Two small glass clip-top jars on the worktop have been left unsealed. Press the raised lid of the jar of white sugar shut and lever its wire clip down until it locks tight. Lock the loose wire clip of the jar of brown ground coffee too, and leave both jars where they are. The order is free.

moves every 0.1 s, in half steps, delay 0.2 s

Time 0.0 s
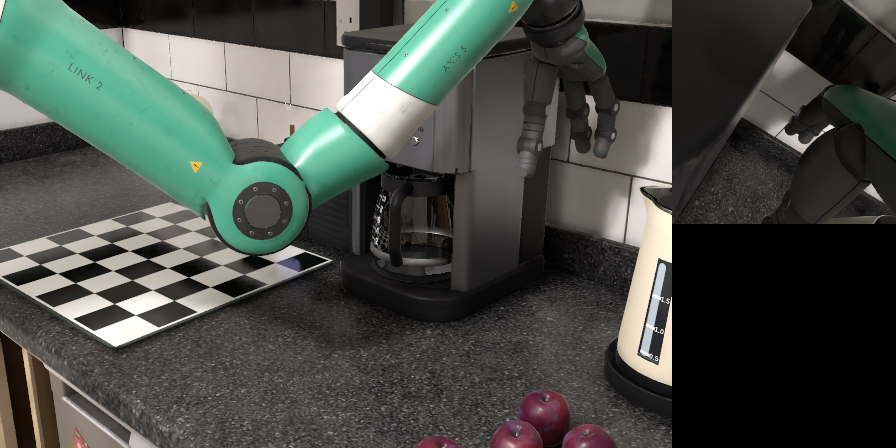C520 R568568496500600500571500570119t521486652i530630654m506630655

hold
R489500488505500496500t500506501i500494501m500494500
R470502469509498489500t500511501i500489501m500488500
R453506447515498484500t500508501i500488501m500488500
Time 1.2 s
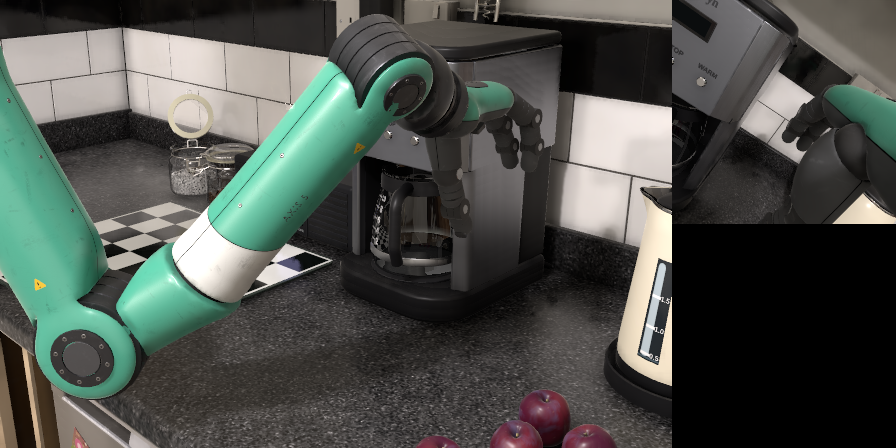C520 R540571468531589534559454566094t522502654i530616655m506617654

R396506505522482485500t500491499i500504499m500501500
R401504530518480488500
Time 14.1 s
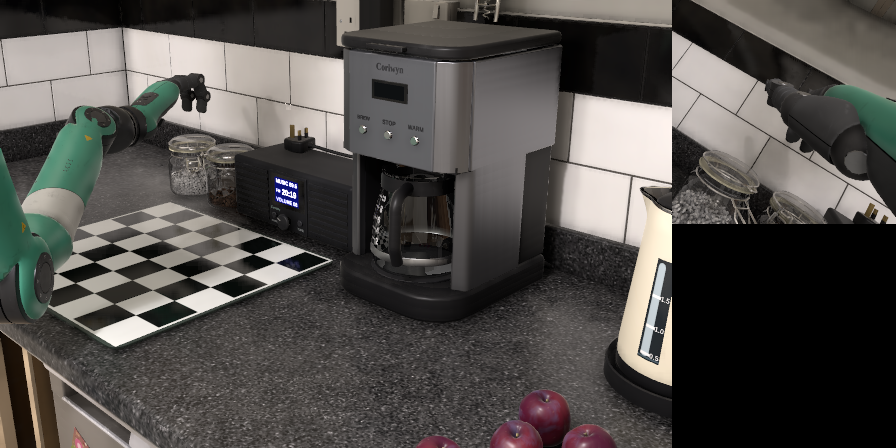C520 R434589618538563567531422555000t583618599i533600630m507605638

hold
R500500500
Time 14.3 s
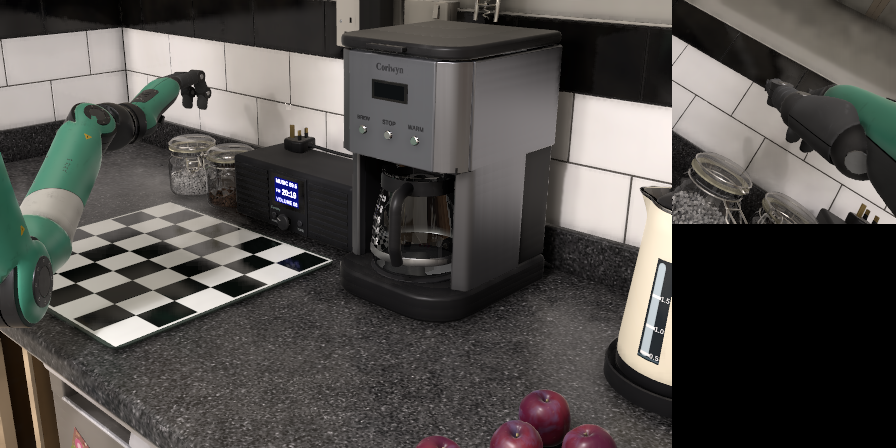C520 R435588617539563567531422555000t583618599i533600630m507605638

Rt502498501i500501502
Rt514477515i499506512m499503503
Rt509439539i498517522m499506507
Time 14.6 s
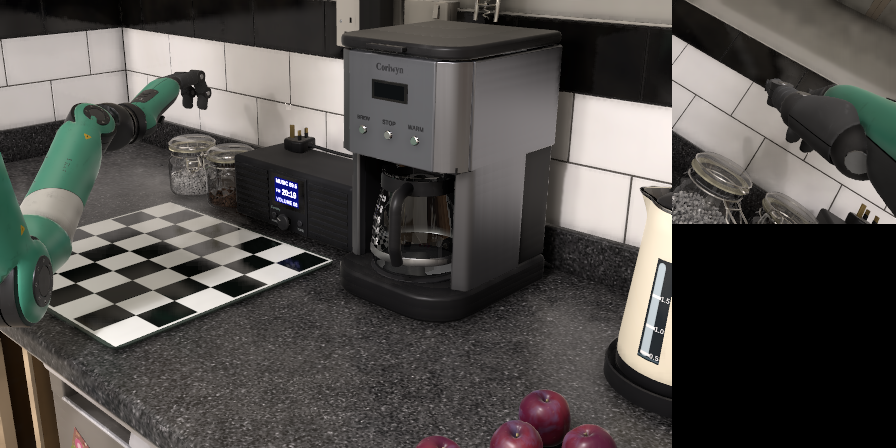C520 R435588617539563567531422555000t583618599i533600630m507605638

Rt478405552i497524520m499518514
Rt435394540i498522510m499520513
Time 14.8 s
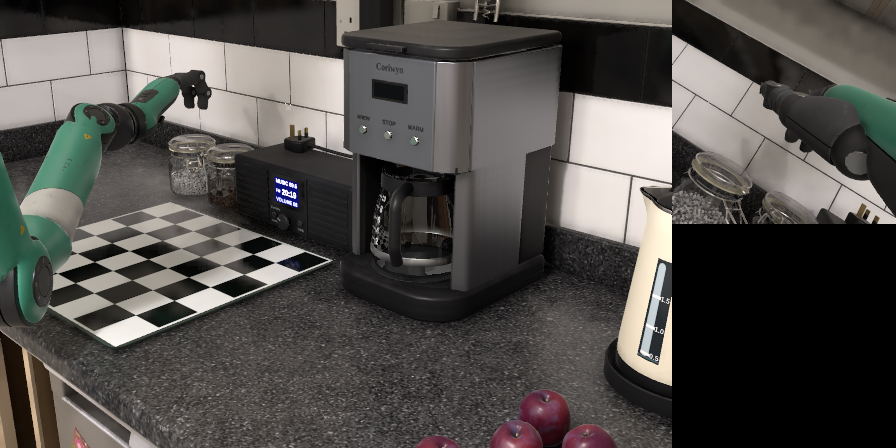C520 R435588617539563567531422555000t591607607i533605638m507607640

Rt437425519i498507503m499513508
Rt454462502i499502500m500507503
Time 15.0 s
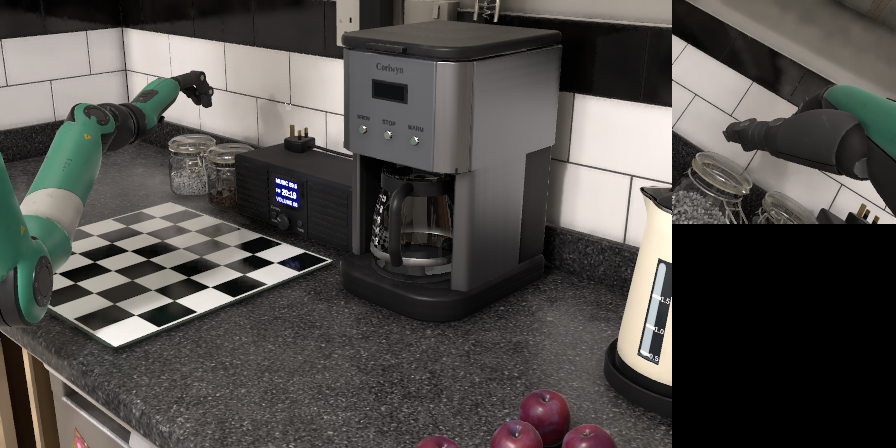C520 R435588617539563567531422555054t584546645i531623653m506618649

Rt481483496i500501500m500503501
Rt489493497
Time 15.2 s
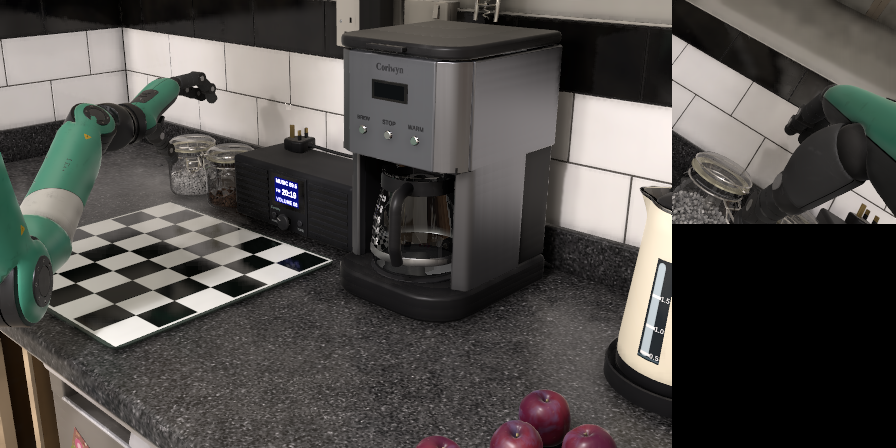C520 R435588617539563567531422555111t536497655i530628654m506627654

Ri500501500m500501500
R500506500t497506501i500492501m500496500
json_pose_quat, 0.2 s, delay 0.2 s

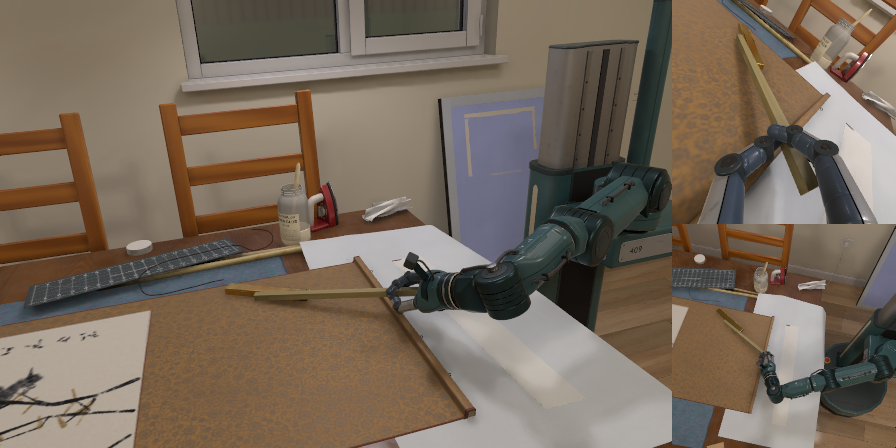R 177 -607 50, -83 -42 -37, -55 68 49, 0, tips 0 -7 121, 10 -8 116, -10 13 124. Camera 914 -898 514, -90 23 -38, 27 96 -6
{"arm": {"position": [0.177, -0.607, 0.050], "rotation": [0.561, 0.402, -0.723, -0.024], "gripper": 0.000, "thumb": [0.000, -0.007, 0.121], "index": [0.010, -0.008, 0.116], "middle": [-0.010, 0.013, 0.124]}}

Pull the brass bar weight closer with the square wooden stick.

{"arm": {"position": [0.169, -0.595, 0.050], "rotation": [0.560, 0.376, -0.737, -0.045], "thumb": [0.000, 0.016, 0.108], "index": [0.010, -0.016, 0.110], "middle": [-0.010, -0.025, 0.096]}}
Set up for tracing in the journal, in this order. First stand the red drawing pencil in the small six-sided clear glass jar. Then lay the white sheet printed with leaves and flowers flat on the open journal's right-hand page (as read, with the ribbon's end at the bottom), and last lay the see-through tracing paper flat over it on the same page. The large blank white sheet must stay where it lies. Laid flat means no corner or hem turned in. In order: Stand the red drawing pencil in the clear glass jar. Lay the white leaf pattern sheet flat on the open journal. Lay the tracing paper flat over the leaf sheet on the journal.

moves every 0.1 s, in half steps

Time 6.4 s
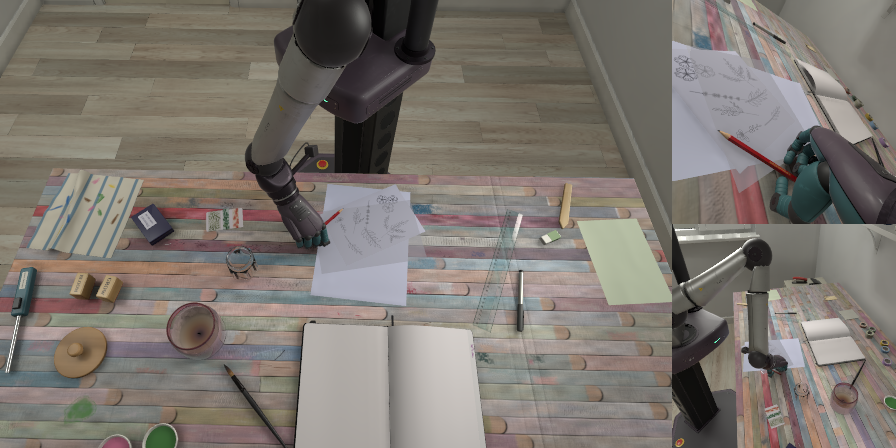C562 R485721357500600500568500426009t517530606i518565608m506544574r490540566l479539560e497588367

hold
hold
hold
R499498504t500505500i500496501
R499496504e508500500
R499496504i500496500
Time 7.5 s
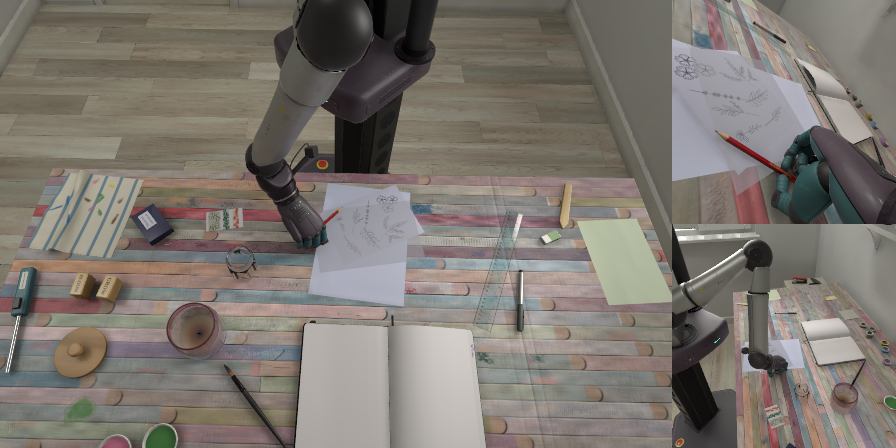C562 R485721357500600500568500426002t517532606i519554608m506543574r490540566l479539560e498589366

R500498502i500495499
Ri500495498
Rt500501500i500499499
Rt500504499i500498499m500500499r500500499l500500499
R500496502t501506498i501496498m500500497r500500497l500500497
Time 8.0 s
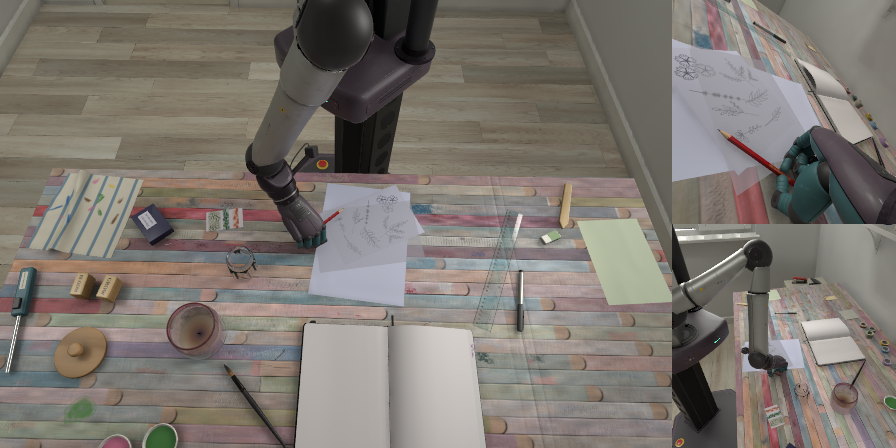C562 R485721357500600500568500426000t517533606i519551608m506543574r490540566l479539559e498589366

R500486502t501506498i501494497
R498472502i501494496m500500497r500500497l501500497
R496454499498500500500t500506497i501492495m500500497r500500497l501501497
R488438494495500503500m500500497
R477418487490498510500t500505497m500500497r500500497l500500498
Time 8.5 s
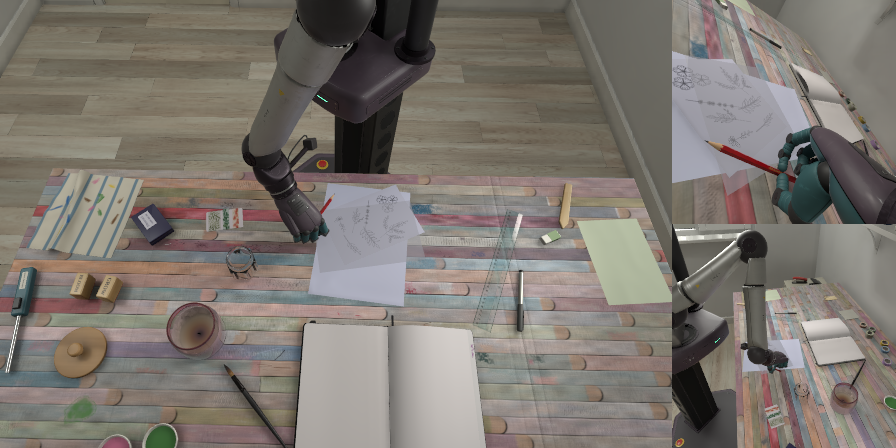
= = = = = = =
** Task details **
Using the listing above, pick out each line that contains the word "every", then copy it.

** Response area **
moves every 0.1 s, in half steps, delay 0.2 s
moves every 0.1 s, in half steps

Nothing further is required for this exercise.